La renovación que nos proponemos y que es imprescindible para los religiosos está bien pensada. No hay huidas en las proposiciones que los capítulos van sacando a la luz. Pero, la novedad –que es carismática– no vendrá de un golpe de razón, sino de un golpe de Espíritu. No es posible, si no hay vuelta al Espíritu, un abrazo de lo provisional o lo frágil; es imposible debilitar nuestras estructuras si no hay un acto de fe por el que, de nuevo, nos reconozcamos discípulos. No habrá renovación si no paso o pasamos del escándalo teórico ante las injusticias sociales; al compromiso vital y carismático entre las mismas.

Nuestra «vieja Europa» tiene la oportunidad de volver a ser «madre», en palabras de Francisco, ante el drama de los refugiados. La vida religiosa ha respondido inmediatamente. No podemos permitir que sea una respuesta circunstancial, calculada o empresarial. Debe ser una respuesta desproporcionada, sorprendente y nueva. Como el Espíritu. Son los ricos quienes pueden hacer cálculos de qué desprenderse para vivir igual y quedar bien. Los que buscan la justicia del Reino saben que solo gozarán cuando pongan todo a trabajar, cuando arriesguen e, incluso, cuando cambien de sitio, de estilo y de vida.

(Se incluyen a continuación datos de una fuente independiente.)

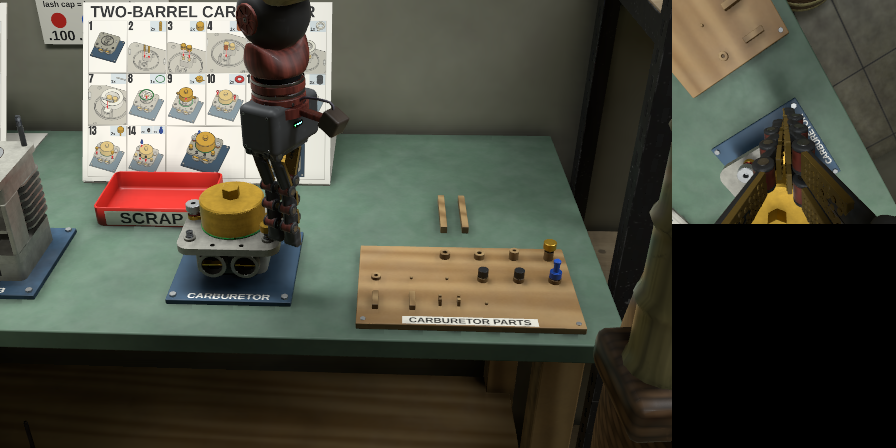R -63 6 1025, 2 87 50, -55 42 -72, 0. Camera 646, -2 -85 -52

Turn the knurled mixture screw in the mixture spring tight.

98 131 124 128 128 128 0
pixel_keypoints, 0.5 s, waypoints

Los refugiados son el rostro inseguro de una crisis que puede ser nuestro kairós. Nos pueden llevar a los márgenes sociales e institucionales. Nos pueden devolver la necesidad de compartir para vivir. Pueden sacar a la luz, de manera inmediata, lo que no somos capaces de formular tras horas y horas de estudio y ríos y ríos de tinta: nuestro ser subversivo, gratuito y evangélico.

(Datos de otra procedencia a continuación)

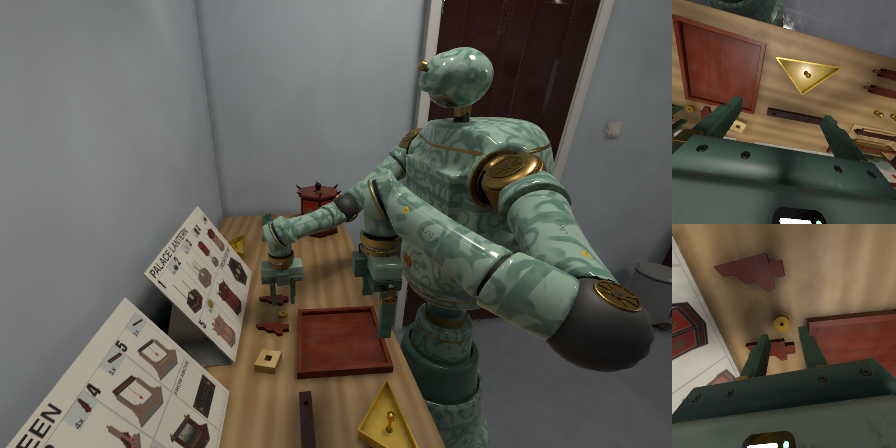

Los jóvenes se apuntan a empresas imposibles. Gustan de los discursos que remueven seguridades. Quieren cambios, los necesitan. Sueñan un mundo diferente, unas relaciones sin precio, no se tranquilizan con nuestras historias, porque necesitan ser coprotagonistas de las suyas. Si los escuchamos nos hablarán de los inmuebles vacíos, de nuestros proyectos empresariales o de nuestras líneas maestras con desafección… Necesitan encontrar espacios donde lo que sintieron en el corazón, lo vean y palpen. No se dejan serenar con argumentos racionales sopesados, sino que necesitan decisiones arriesgadas que los lleven a los márgenes. Los jóvenes están haciendo una particular lectura de lo que significa el éxodo que en nuestros días vivimos. Un rasgo de la vida religiosa para este presente es ser hogar, ofrecer hogar, crear hogar. Escuchemos la calle. No prolonguemos indebidamente un discernimiento que nos estanque en si debemos hacer algo, si hay que garantizar seguridades, si es arriesgado perder patrimonio… porque, una vez más, discursos recurrentes que amordazan la bienaventuranza, nos esterilizan. Estoy convencido de que si en la vida religiosa nos ponemos en sintonía de quienes hoy son llamados, éstos encontrarán su casa, su sitio y su sentido. Y la vida religiosa, gracias a una crisis, que es kairós, encontrará su futuro. Porque los jóvenes, por serlo, no son inconstantes, sino que les quema la tradición cuando se aleja de la vida.